You are naturally bound to love him. Yet it is but rarely that you
speak to him."

"My father! you know he does not like me, my presence is always a
source of irritation to him, he cannot even bear me to look at him."

"Oh, surely that must be your fancy; probably he thinks you do not
care about him. He has always been a strange and wayward man, I know,
but you should remember that he has had bitter disappointments in
life, and try to soften him and win him to other thoughts. Do this and
you will soon find that he will be glad enough of your company."

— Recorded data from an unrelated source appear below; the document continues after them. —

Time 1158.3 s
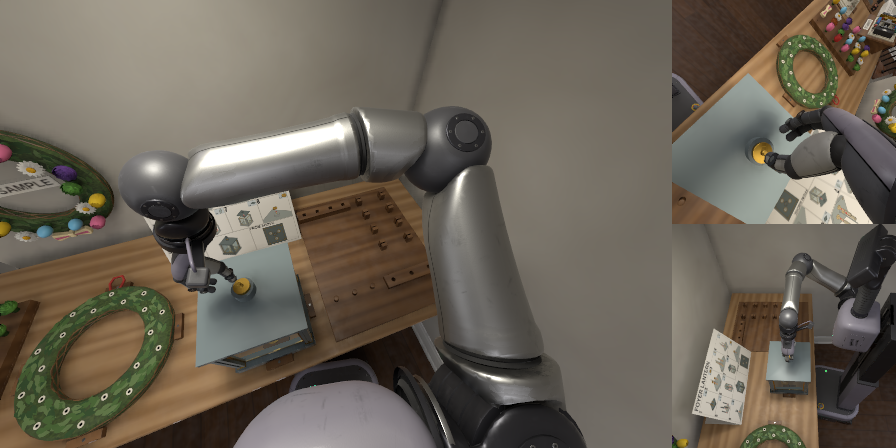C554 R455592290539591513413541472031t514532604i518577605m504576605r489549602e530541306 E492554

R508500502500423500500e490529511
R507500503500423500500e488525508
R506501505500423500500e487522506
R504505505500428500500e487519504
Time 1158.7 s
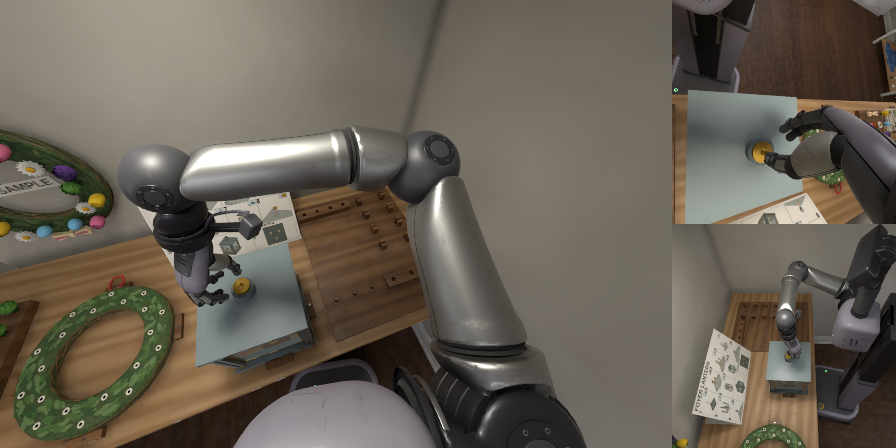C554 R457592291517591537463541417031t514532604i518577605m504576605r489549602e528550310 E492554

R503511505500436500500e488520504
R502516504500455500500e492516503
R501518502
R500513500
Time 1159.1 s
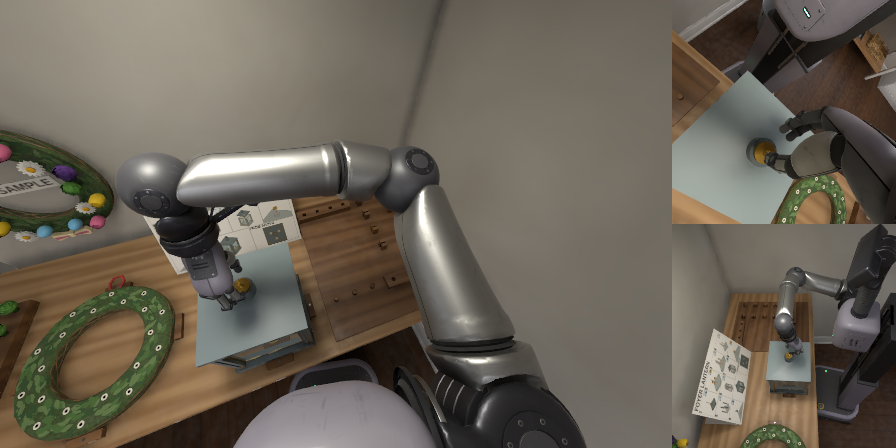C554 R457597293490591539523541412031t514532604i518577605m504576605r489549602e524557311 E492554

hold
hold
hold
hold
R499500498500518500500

"I will try to do as you say, Mr. Fraser, but I confess I have only
small hopes of any success in that direction. Have you any parish work
I can do?"

Nor did the matter end there, as is so often the case where parish
work and young ladies are concerned. Angela set to her charitable
duties with a steady determination that made her services very
valuable. She undertook the sole management of a clothing club, in
itself a maddening thing to ordinary mortals, and had an eye to the
distribution of the parish coals. Of mothers' meetings and other
cheerful parochial entertainments, she became the life and soul.
Giving up her mathematics and classical reading, she took to knitting
babies' vests and socks instead; indeed, the number of articles which
her nimble fingers turned out in a fortnight was a pleasant surprise
for the cold toes of the babies. And, as Mr. Fraser had prophesied,
she found that her labour was of a sort which brought a certain
reward.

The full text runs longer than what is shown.